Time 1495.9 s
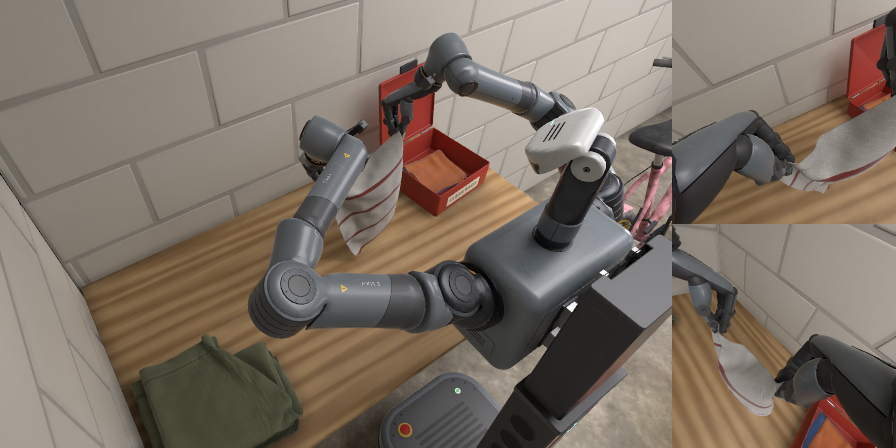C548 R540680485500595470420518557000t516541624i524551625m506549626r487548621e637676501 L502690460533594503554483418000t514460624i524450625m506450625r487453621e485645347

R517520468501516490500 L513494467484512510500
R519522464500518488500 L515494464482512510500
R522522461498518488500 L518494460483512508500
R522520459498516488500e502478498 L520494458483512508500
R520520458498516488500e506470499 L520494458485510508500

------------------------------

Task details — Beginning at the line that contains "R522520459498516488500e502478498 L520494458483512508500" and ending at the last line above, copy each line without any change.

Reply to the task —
R522520459498516488500e502478498 L520494458483512508500
R520520458498516488500e506470499 L520494458485510508500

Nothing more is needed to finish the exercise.